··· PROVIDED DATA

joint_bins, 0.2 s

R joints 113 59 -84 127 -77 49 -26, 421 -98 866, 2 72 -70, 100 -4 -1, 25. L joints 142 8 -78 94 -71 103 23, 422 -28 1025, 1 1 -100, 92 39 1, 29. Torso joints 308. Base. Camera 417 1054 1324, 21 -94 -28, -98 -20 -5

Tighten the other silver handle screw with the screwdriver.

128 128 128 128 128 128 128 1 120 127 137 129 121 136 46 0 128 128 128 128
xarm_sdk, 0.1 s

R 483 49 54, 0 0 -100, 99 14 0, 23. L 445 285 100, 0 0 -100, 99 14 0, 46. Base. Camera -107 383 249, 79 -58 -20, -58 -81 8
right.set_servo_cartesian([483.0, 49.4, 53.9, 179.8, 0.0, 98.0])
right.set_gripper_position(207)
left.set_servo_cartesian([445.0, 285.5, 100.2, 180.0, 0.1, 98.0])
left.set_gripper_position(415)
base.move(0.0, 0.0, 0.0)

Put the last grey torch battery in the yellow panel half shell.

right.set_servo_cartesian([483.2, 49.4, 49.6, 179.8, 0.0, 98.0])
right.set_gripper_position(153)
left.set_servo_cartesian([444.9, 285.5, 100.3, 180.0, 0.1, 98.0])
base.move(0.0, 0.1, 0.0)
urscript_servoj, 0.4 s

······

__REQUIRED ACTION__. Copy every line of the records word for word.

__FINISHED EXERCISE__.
joint_bins, 0.2 s

R joints 113 59 -84 127 -77 49 -26, 421 -98 866, 2 72 -70, 100 -4 -1, 25. L joints 142 8 -78 94 -71 103 23, 422 -28 1025, 1 1 -100, 92 39 1, 29. Torso joints 308. Base. Camera 417 1054 1324, 21 -94 -28, -98 -20 -5

Tighten the other silver handle screw with the screwdriver.

128 128 128 128 128 128 128 1 120 127 137 129 121 136 46 0 128 128 128 128
xarm_sdk, 0.1 s

R 483 49 54, 0 0 -100, 99 14 0, 23. L 445 285 100, 0 0 -100, 99 14 0, 46. Base. Camera -107 383 249, 79 -58 -20, -58 -81 8
right.set_servo_cartesian([483.0, 49.4, 53.9, 179.8, 0.0, 98.0])
right.set_gripper_position(207)
left.set_servo_cartesian([445.0, 285.5, 100.2, 180.0, 0.1, 98.0])
left.set_gripper_position(415)
base.move(0.0, 0.0, 0.0)

Put the last grey torch battery in the yellow panel half shell.

right.set_servo_cartesian([483.2, 49.4, 49.6, 179.8, 0.0, 98.0])
right.set_gripper_position(153)
left.set_servo_cartesian([444.9, 285.5, 100.3, 180.0, 0.1, 98.0])
base.move(0.0, 0.1, 0.0)
urscript_servoj, 0.4 s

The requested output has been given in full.